Sitting in his 1987 Toyota Van overlooking the bay, Kevin Barber feels content. After all, this van is his home. Literally. And as far as places go, Berkeley is definitely one of the more friendly on Earth to be living in a van.

He bought the car a few months ago and spent a significant amount of time fixing it up before moving in. Because of the tight quarters, Kevin had to get rid of the majority of his possessions and simplify his lifestyle.

“It is nice ridding yourself of a lot of the weight that possessions bring. I feel more calm.”

He sleeps and eats a few meals here. For the most part, he makes himself food that needs minimal preparation such as bread and cereal, and sometimes he fills a cooler with produce and deli items.

But Kevin hasn’t totally escaped the grid. In fact, he does not actually spend that much time in the van. His living situation has forced him to spend more time in the library and cafes, and in order to shower, he can no longer avoid the gym.

“In a philosophy class, we talked a little bit about stoicism,” Kevin says. “It is nice ridding yourself of a lot of the weight that possessions bring. I feel more calm.”

The 26-year-old field hockey player decided to move into his van to avoid paying rent several months ago, not long after pressing pause on his field hockey career and deciding to attend UC Berkeley.

Phillip Downey/Senior Staff
Phillip Downey/Senior Staff

Last year, Kevin made the conscious decision to switch his focus to school after reaching a crossroads in his field hockey career. Pursuing a steady education at UC Berkeley was something that people like Kevin didn’t always have time for. Before making the switch, he played for the U.S. men’s national field hockey team, a huge time commitment with near constant traveling assured.

The aficionado grew up in the men’s field hockey hub of the United States: Ventura County, California. Kevin began playing at the age of 5 when a friend’s mom signed a small group of boys up. Starting then, he was hooked.

One of his first memories with the sport was playing in the California Cup, an annual field hockey tournament hosted at Moorpark College in Kevin’s hometown.
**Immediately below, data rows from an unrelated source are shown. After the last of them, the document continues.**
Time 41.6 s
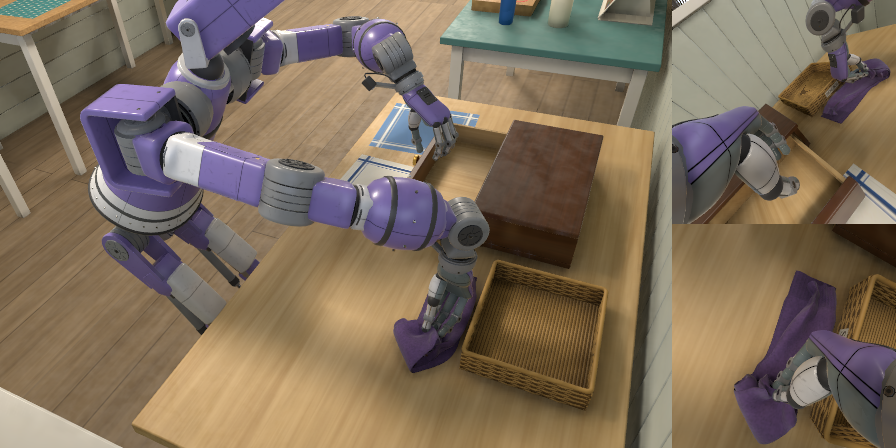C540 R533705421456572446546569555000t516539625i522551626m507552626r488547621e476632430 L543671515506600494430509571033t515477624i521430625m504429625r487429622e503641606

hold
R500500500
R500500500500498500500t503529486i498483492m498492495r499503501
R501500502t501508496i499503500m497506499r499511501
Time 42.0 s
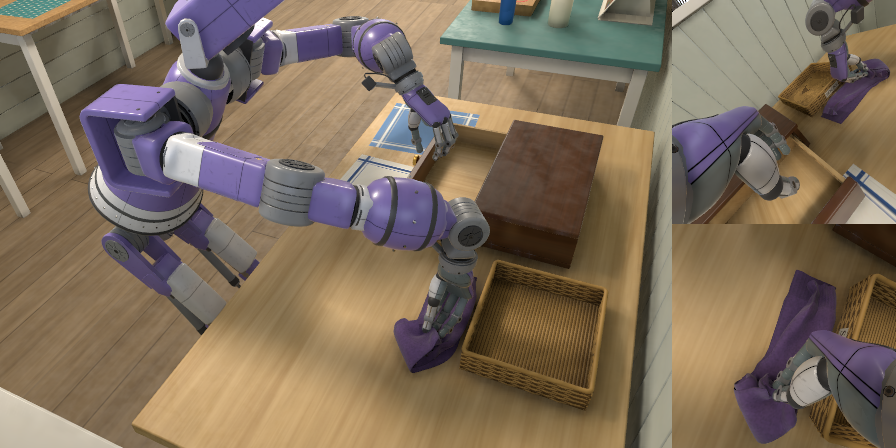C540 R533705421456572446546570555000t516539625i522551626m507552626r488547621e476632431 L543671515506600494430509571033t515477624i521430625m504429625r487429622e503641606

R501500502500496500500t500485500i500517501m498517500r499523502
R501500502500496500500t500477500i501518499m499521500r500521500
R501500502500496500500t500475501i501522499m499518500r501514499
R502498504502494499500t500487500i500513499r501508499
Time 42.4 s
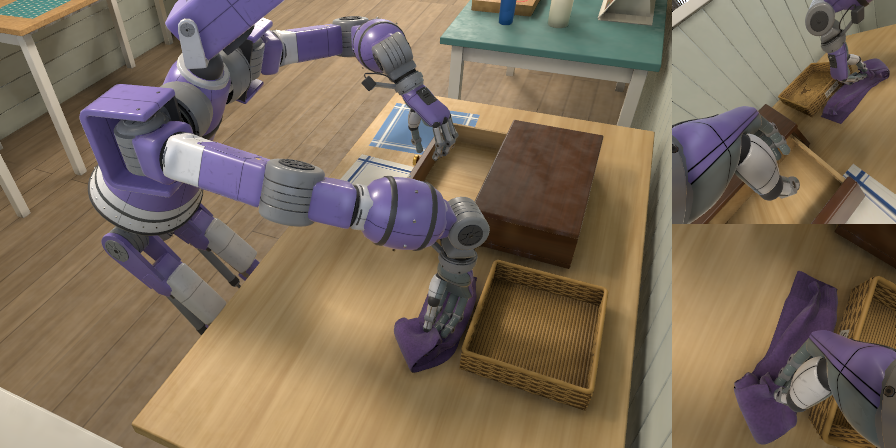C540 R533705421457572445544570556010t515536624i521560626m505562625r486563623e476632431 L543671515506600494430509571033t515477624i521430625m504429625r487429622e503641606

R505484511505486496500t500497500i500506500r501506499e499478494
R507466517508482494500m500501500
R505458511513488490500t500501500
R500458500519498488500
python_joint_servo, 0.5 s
Each year, a team from Taipei came to play. When he was 10 years old, there was a kid on the Taiwanese team also named Kevin; the two took photos together and signed each other’s jerseys. Kevin says that he still has the jersey somewhere back in Ventura County.

“Field hockey continued to be this cool opportunity to travel and meet people from far away,” Kevin says. “It just gives you instantly something in common.”
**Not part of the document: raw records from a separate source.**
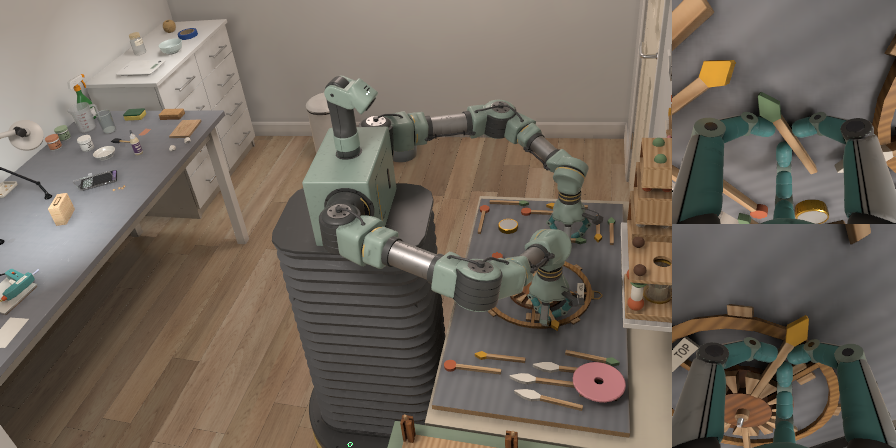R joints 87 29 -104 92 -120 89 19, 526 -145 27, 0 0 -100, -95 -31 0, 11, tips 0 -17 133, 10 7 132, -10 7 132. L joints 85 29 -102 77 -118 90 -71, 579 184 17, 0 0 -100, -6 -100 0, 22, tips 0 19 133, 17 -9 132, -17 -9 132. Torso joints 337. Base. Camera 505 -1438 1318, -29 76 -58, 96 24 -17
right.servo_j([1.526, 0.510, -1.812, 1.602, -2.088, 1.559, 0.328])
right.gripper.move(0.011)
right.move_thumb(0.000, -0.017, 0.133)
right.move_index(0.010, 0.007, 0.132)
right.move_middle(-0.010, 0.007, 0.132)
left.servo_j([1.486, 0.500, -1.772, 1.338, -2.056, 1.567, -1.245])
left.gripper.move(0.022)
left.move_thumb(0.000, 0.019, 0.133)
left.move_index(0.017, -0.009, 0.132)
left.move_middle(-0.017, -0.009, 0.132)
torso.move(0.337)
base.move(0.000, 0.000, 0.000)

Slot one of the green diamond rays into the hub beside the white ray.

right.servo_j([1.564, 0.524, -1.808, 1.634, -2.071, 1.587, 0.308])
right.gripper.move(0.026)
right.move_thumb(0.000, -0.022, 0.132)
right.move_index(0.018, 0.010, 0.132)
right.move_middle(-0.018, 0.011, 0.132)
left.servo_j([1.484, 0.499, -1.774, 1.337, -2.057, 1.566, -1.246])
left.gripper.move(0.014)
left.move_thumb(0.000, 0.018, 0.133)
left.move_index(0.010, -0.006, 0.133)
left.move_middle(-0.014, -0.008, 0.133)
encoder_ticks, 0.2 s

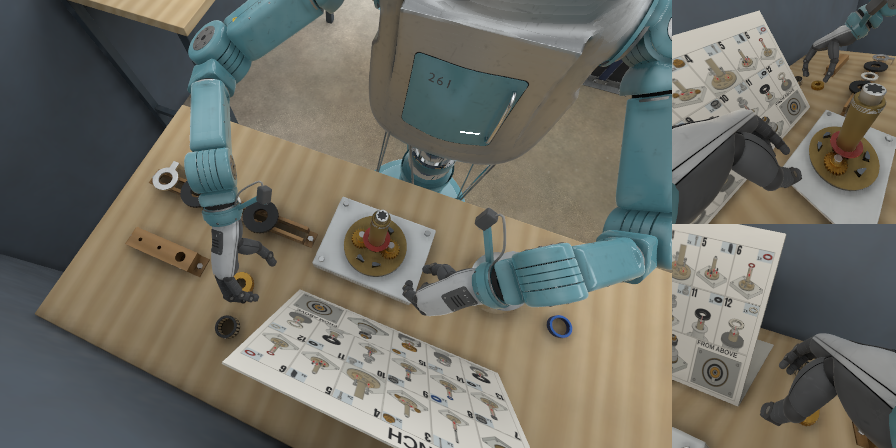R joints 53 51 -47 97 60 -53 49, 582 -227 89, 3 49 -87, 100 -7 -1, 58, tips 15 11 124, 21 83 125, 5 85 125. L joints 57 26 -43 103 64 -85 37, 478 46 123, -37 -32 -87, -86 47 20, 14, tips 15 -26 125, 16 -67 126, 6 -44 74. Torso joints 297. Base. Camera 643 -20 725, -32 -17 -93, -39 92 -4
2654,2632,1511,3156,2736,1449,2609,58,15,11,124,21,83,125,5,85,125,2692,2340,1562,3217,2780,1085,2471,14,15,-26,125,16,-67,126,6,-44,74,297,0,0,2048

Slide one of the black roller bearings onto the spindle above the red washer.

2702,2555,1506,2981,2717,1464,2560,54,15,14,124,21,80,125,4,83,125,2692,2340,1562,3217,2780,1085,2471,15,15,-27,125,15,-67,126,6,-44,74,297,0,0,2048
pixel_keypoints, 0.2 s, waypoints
From then onward, Kevin decided to keep with the sport.

Field hockey is extremely popular for girls on the East Coast and is growing out west, but the stigma of field hockey just being a girl’s sport has held it back from gaining popularity among men.

“I think field hockey doesn’t necessarily get the popularity in a lot of parts of the country because it is not a college sport,” says Cal assistant coach Malachi Mahan. “(Kids) don’t get to grow up and see their older brothers play in high school or see their heroes play it on TV.”

Furthermore, because the sport requires a certain type of field and unique equipment, it usually stays more localized than a sport like soccer, which can be played almost anywhere, with anything. In fact, Moorpark constitutes one of the only places in the country where a group of boys plays consistently and, consequently, has become the epicenter of the men’s national team.

Kevin continued to play with a club team in Moorpark, and because of his exposure to national team coaches and players, he was able to get involved at a higher level at an early age. He had his first experience representing the United States when he traveled to The Netherlands in seventh grade with the U16 national team.

Shortly thereafter, at the age of 16, Kevin decided he didn’t want to go to high school anymore. While many parents would not take this kind of assertion seriously, Kevin was not joking. He researched and found the California High School Proficiency Examination, or CHSPE, which could be taken after two years of high school. It took a little convincing of his parents and a dinner with Nick Conway, his current field hockey coach, but Kevin had soon passed out of high school. He then moved to Chula Vista, San Diego, the site of the field hockey Olympic Training Center, to help the U.S. women’s national team train for the 2008 Beijing Olympics, while he lived in an apartment with a few other teammates.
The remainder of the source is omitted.